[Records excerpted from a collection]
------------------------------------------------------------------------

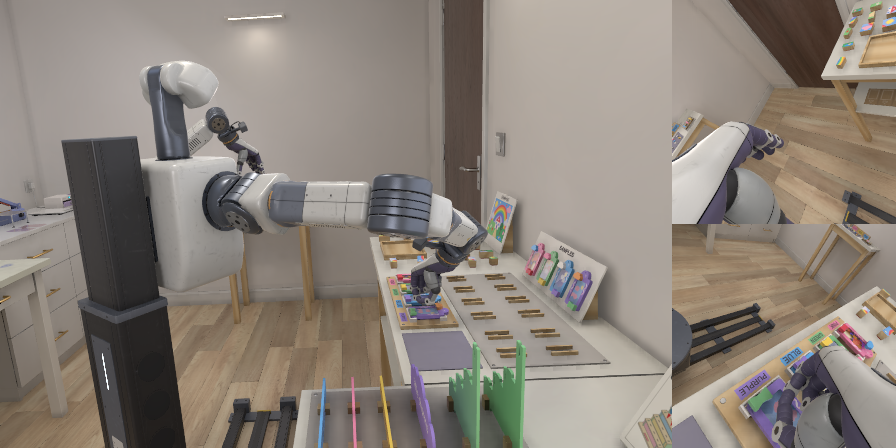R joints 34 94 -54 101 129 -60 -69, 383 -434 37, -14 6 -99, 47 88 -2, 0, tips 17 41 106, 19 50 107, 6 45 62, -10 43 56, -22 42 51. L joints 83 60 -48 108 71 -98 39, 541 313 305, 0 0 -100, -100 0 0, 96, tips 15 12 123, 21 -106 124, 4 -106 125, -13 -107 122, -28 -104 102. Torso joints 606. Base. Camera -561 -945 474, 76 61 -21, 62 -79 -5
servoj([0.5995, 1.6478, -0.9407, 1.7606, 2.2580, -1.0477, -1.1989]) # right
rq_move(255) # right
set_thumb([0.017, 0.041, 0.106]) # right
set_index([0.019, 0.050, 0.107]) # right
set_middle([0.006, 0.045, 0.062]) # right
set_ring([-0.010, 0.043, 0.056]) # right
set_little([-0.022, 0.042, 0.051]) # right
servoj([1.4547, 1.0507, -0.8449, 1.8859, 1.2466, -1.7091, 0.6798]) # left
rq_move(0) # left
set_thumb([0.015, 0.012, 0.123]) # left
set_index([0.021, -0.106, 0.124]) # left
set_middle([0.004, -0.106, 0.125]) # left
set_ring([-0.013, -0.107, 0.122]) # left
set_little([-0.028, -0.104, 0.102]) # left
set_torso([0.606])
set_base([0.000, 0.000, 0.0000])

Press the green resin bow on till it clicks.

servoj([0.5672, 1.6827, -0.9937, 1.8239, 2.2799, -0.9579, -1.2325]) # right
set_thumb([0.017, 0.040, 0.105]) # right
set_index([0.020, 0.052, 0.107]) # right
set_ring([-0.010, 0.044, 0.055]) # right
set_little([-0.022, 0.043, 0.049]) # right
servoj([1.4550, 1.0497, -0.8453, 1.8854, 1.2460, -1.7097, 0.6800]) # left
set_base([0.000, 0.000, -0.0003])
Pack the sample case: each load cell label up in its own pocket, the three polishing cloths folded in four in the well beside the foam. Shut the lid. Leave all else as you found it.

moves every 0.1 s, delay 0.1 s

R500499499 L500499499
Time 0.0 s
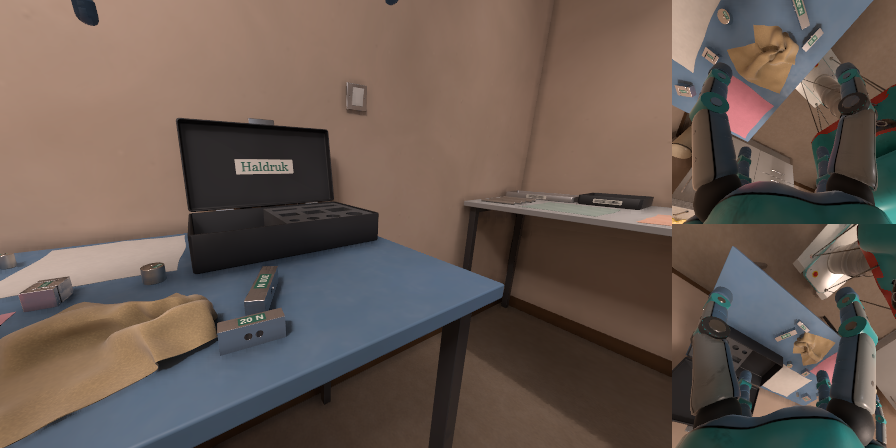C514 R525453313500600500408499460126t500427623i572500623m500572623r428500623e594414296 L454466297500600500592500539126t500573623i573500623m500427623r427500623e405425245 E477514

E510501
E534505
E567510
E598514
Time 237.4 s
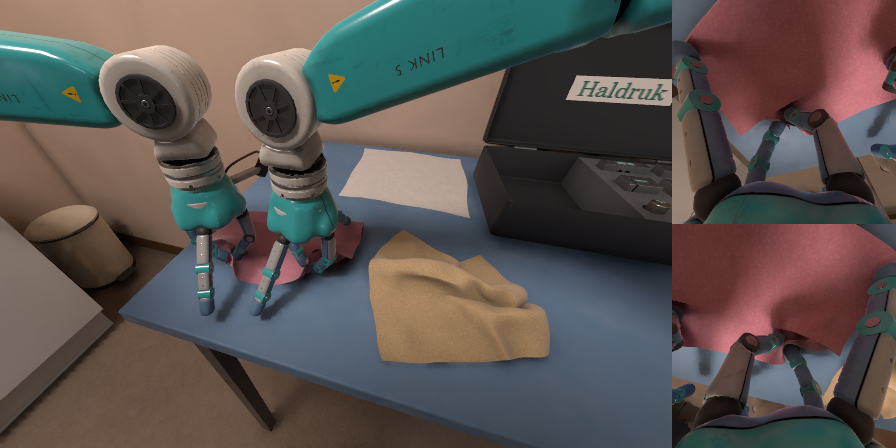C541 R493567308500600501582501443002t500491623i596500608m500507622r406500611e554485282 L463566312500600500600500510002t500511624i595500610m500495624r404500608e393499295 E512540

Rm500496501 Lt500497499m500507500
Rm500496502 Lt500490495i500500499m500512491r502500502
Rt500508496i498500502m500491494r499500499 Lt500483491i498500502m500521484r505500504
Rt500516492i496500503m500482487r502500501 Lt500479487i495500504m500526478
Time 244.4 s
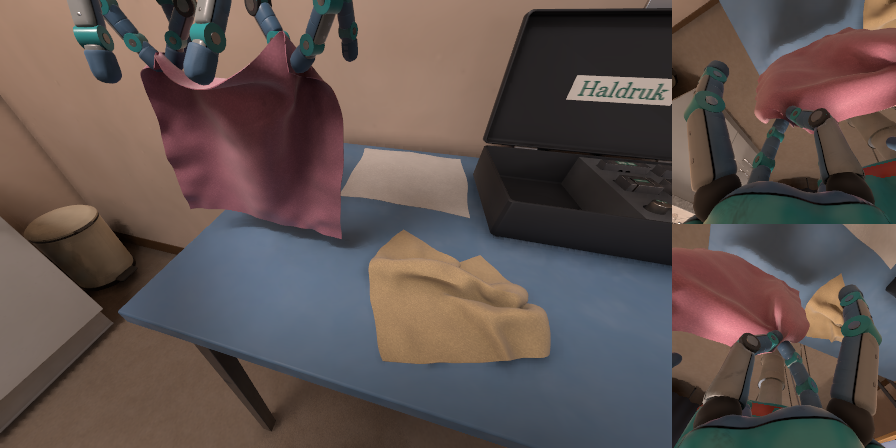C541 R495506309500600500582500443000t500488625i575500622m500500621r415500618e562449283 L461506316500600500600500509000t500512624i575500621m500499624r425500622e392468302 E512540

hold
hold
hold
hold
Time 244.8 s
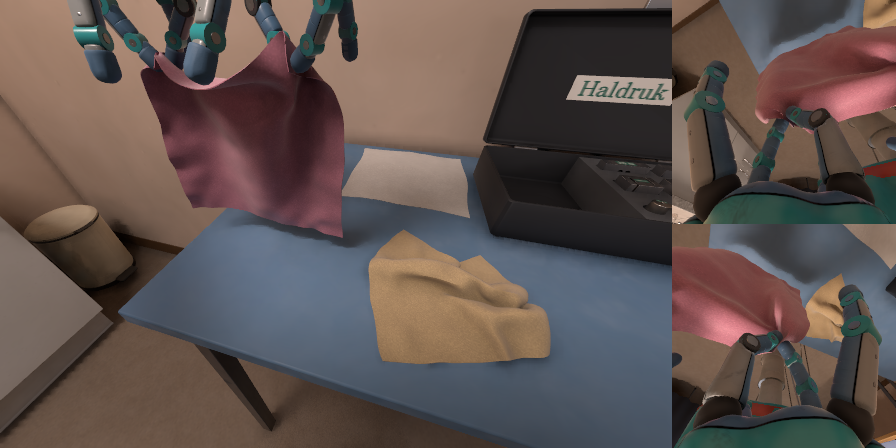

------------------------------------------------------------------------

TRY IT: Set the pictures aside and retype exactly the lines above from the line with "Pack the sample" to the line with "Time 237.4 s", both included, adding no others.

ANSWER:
Pack the sample case: each load cell label up in its own pocket, the three polishing cloths folded in four in the well beside the foam. Shut the lid. Leave all else as you found it.

moves every 0.1 s, delay 0.1 s

R500499499 L500499499
Time 0.0 s
C514 R525453313500600500408499460126t500427623i572500623m500572623r428500623e594414296 L454466297500600500592500539126t500573623i573500623m500427623r427500623e405425245 E477514

E510501
E534505
E567510
E598514
Time 237.4 s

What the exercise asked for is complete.